Sales of augmented reality (AR) and virtual reality (VR) headsets and accessories have been “weaker than expected,” causing concerns for companies that have invested heavily in these technologies, according to a report Monday by Taiwanese trade publication DigiTimes. Weak demand for AR and VR gadgets is being blamed on a lack of content and expensive prices, among other factors.
Apple, as you know, is thought to be researching AR accessories of its own and has filed a number of patents pertaining to virtual reality technologies.
“Sony’s PSVR, Google’s Daydream View, HTC’s Vive, Oculus Rift and Samsung Electronics’ Gear VR have all achieved sales that are weaker than market expectations,” reads the report. HTC’s Vive, for instance, has yet to start contributing profits while Asustek is expected to unveil its ZenFone AR with support for Google’s Tango system at CES 2017 in January ahead of its launch in February.

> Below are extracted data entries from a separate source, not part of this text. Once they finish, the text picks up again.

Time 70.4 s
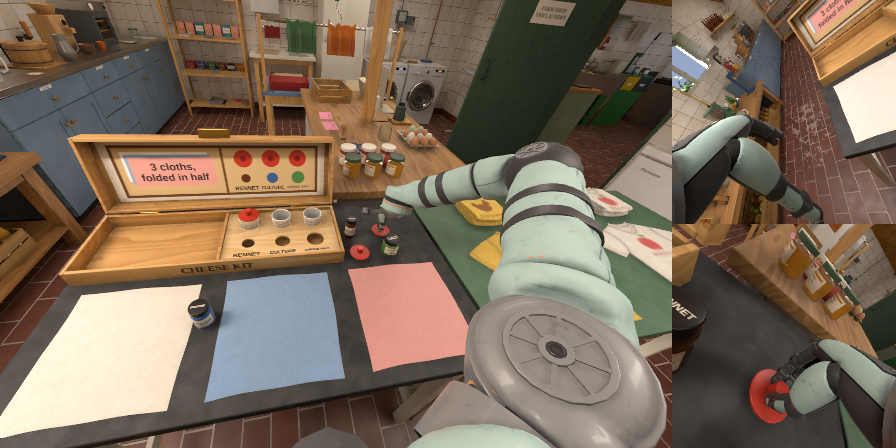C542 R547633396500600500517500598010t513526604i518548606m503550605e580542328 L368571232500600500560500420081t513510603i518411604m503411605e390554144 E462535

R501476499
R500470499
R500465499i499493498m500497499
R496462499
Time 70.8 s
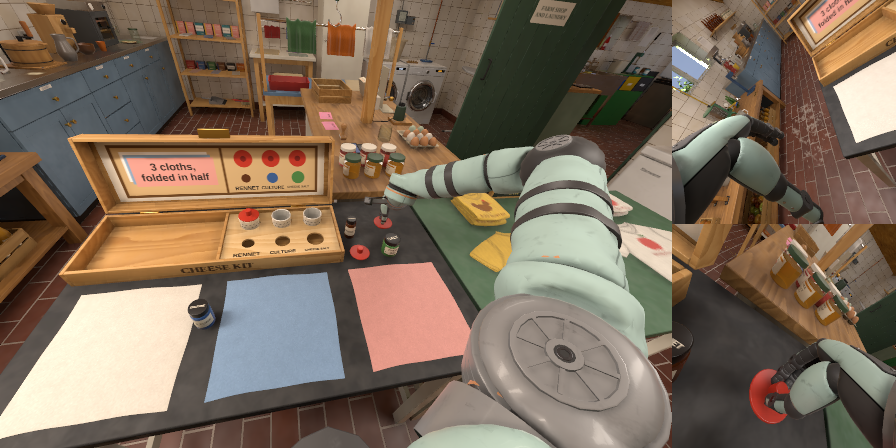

Companies like Acer and Asustek are now joining the VR game, too, having shifted major resources to developing VR/AR devices that will release in early 2017.
Asustek is expected to release an all-in-one VR head-mounted device in the third quarter of 2017, featuring built-in cameras, sensors and controllers. As for Acer, the company has invested in IMAX VR Content Fund and established a joint venture with Sweden-based game design company Starbreeze to develop StarVR HMD.
“For the first quarter 2017, Acer is planning to release a VR HMD based on the Windows Holographics platform that supports mixed reality experience,” adds the report.
Still, some market watchers are concerned that the VR/AR ecosystem may not be mature enough to contribute much to the players, writes DigiTimes.